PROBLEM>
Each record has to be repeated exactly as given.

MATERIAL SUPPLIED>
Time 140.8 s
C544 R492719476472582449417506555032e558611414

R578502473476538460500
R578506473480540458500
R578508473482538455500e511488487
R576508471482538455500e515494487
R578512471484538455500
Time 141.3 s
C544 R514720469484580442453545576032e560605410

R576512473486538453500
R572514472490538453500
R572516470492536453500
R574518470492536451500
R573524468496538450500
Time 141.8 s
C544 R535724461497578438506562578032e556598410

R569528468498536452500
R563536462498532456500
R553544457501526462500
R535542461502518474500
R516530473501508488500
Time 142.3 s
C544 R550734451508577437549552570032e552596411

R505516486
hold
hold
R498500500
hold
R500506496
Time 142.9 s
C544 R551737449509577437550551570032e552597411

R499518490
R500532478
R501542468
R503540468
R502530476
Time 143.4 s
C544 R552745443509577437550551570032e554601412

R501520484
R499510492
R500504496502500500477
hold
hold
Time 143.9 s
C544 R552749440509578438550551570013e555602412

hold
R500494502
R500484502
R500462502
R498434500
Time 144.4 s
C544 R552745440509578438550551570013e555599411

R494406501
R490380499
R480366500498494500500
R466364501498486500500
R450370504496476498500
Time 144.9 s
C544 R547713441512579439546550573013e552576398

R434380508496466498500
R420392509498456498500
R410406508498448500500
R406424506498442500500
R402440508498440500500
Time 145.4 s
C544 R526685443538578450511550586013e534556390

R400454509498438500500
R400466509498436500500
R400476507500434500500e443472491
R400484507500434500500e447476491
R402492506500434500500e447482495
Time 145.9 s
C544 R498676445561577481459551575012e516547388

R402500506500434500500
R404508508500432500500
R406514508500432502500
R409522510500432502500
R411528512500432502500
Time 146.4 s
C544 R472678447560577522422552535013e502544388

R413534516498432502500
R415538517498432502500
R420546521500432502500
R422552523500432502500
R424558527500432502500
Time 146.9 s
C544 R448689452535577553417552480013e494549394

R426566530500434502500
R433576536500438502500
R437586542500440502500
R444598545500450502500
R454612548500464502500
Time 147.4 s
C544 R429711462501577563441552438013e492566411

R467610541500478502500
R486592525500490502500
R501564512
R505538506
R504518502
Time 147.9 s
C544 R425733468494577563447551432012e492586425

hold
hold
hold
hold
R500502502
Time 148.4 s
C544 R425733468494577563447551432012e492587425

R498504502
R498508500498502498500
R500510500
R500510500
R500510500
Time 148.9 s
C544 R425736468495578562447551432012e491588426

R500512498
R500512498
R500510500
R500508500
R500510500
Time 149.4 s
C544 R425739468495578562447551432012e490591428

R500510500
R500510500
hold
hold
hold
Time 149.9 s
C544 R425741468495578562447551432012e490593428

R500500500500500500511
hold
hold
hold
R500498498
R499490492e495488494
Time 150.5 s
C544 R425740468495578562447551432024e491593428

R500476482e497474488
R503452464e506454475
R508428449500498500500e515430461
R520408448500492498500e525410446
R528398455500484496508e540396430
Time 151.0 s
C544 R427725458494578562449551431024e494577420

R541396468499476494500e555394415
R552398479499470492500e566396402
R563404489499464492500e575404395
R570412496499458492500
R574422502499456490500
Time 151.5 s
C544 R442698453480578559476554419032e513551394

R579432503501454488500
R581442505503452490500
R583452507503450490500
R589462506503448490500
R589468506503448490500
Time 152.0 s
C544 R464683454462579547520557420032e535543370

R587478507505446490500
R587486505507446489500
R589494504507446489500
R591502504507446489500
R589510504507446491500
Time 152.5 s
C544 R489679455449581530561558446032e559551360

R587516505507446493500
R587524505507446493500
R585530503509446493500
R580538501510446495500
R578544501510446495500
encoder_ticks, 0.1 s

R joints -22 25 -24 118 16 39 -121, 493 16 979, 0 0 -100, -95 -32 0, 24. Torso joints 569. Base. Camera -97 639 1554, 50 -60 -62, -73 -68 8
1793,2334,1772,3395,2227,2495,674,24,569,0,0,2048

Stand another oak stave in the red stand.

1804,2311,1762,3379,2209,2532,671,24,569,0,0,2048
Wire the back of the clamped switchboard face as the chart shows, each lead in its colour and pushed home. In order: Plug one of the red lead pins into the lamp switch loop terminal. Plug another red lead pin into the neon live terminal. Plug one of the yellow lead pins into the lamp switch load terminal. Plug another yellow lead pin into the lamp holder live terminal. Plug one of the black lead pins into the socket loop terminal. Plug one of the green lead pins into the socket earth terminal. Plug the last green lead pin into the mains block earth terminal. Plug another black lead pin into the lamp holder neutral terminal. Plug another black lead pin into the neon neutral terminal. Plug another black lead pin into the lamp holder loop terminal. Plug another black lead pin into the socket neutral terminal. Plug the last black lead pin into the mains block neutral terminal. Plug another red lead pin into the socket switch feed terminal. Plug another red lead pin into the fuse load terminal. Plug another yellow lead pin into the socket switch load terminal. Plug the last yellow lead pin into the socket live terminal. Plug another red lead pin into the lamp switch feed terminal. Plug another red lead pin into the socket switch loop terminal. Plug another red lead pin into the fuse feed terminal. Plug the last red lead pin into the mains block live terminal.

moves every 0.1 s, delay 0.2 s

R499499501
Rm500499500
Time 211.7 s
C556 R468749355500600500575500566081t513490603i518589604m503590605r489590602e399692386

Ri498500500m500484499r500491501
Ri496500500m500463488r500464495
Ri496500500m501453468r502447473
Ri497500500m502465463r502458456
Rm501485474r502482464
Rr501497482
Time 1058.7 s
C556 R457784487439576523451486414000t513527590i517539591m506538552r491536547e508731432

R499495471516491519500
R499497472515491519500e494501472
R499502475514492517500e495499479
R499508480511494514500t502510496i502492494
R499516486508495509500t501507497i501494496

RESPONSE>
Time 140.8 s
C544 R492719476472582449417506555032e558611414

R578502473476538460500
R578506473480540458500
R578508473482538455500e511488487
R576508471482538455500e515494487
R578512471484538455500
Time 141.3 s
C544 R514720469484580442453545576032e560605410

R576512473486538453500
R572514472490538453500
R572516470492536453500
R574518470492536451500
R573524468496538450500
Time 141.8 s
C544 R535724461497578438506562578032e556598410

R569528468498536452500
R563536462498532456500
R553544457501526462500
R535542461502518474500
R516530473501508488500
Time 142.3 s
C544 R550734451508577437549552570032e552596411

R505516486
hold
hold
R498500500
hold
R500506496
Time 142.9 s
C544 R551737449509577437550551570032e552597411

R499518490
R500532478
R501542468
R503540468
R502530476
Time 143.4 s
C544 R552745443509577437550551570032e554601412

R501520484
R499510492
R500504496502500500477
hold
hold
Time 143.9 s
C544 R552749440509578438550551570013e555602412

hold
R500494502
R500484502
R500462502
R498434500
Time 144.4 s
C544 R552745440509578438550551570013e555599411

R494406501
R490380499
R480366500498494500500
R466364501498486500500
R450370504496476498500
Time 144.9 s
C544 R547713441512579439546550573013e552576398

R434380508496466498500
R420392509498456498500
R410406508498448500500
R406424506498442500500
R402440508498440500500
Time 145.4 s
C544 R526685443538578450511550586013e534556390

R400454509498438500500
R400466509498436500500
R400476507500434500500e443472491
R400484507500434500500e447476491
R402492506500434500500e447482495
Time 145.9 s
C544 R498676445561577481459551575012e516547388

R402500506500434500500
R404508508500432500500
R406514508500432502500
R409522510500432502500
R411528512500432502500
Time 146.4 s
C544 R472678447560577522422552535013e502544388

R413534516498432502500
R415538517498432502500
R420546521500432502500
R422552523500432502500
R424558527500432502500
Time 146.9 s
C544 R448689452535577553417552480013e494549394

R426566530500434502500
R433576536500438502500
R437586542500440502500
R444598545500450502500
R454612548500464502500
Time 147.4 s
C544 R429711462501577563441552438013e492566411

R467610541500478502500
R486592525500490502500
R501564512
R505538506
R504518502
Time 147.9 s
C544 R425733468494577563447551432012e492586425

hold
hold
hold
hold
R500502502
Time 148.4 s
C544 R425733468494577563447551432012e492587425

R498504502
R498508500498502498500
R500510500
R500510500
R500510500
Time 148.9 s
C544 R425736468495578562447551432012e491588426

R500512498
R500512498
R500510500
R500508500
R500510500
Time 149.4 s
C544 R425739468495578562447551432012e490591428

R500510500
R500510500
hold
hold
hold
Time 149.9 s
C544 R425741468495578562447551432012e490593428

R500500500500500500511
hold
hold
hold
R500498498
R499490492e495488494
Time 150.5 s
C544 R425740468495578562447551432024e491593428

R500476482e497474488
R503452464e506454475
R508428449500498500500e515430461
R520408448500492498500e525410446
R528398455500484496508e540396430
Time 151.0 s
C544 R427725458494578562449551431024e494577420

R541396468499476494500e555394415
R552398479499470492500e566396402
R563404489499464492500e575404395
R570412496499458492500
R574422502499456490500
Time 151.5 s
C544 R442698453480578559476554419032e513551394

R579432503501454488500
R581442505503452490500
R583452507503450490500
R589462506503448490500
R589468506503448490500
Time 152.0 s
C544 R464683454462579547520557420032e535543370

R587478507505446490500
R587486505507446489500
R589494504507446489500
R591502504507446489500
R589510504507446491500
Time 152.5 s
C544 R489679455449581530561558446032e559551360

R587516505507446493500
R587524505507446493500
R585530503509446493500
R580538501510446495500
R578544501510446495500
encoder_ticks, 0.1 s

R joints -22 25 -24 118 16 39 -121, 493 16 979, 0 0 -100, -95 -32 0, 24. Torso joints 569. Base. Camera -97 639 1554, 50 -60 -62, -73 -68 8
1793,2334,1772,3395,2227,2495,674,24,569,0,0,2048

Stand another oak stave in the red stand.

1804,2311,1762,3379,2209,2532,671,24,569,0,0,2048
Wire the back of the clamped switchboard face as the chart shows, each lead in its colour and pushed home. In order: Plug one of the red lead pins into the lamp switch loop terminal. Plug another red lead pin into the neon live terminal. Plug one of the yellow lead pins into the lamp switch load terminal. Plug another yellow lead pin into the lamp holder live terminal. Plug one of the black lead pins into the socket loop terminal. Plug one of the green lead pins into the socket earth terminal. Plug the last green lead pin into the mains block earth terminal. Plug another black lead pin into the lamp holder neutral terminal. Plug another black lead pin into the neon neutral terminal. Plug another black lead pin into the lamp holder loop terminal. Plug another black lead pin into the socket neutral terminal. Plug the last black lead pin into the mains block neutral terminal. Plug another red lead pin into the socket switch feed terminal. Plug another red lead pin into the fuse load terminal. Plug another yellow lead pin into the socket switch load terminal. Plug the last yellow lead pin into the socket live terminal. Plug another red lead pin into the lamp switch feed terminal. Plug another red lead pin into the socket switch loop terminal. Plug another red lead pin into the fuse feed terminal. Plug the last red lead pin into the mains block live terminal.

moves every 0.1 s, delay 0.2 s

R499499501
Rm500499500
Time 211.7 s
C556 R468749355500600500575500566081t513490603i518589604m503590605r489590602e399692386

Ri498500500m500484499r500491501
Ri496500500m500463488r500464495
Ri496500500m501453468r502447473
Ri497500500m502465463r502458456
Rm501485474r502482464
Rr501497482
Time 1058.7 s
C556 R457784487439576523451486414000t513527590i517539591m506538552r491536547e508731432

R499495471516491519500
R499497472515491519500e494501472
R499502475514492517500e495499479
R499508480511494514500t502510496i502492494
R499516486508495509500t501507497i501494496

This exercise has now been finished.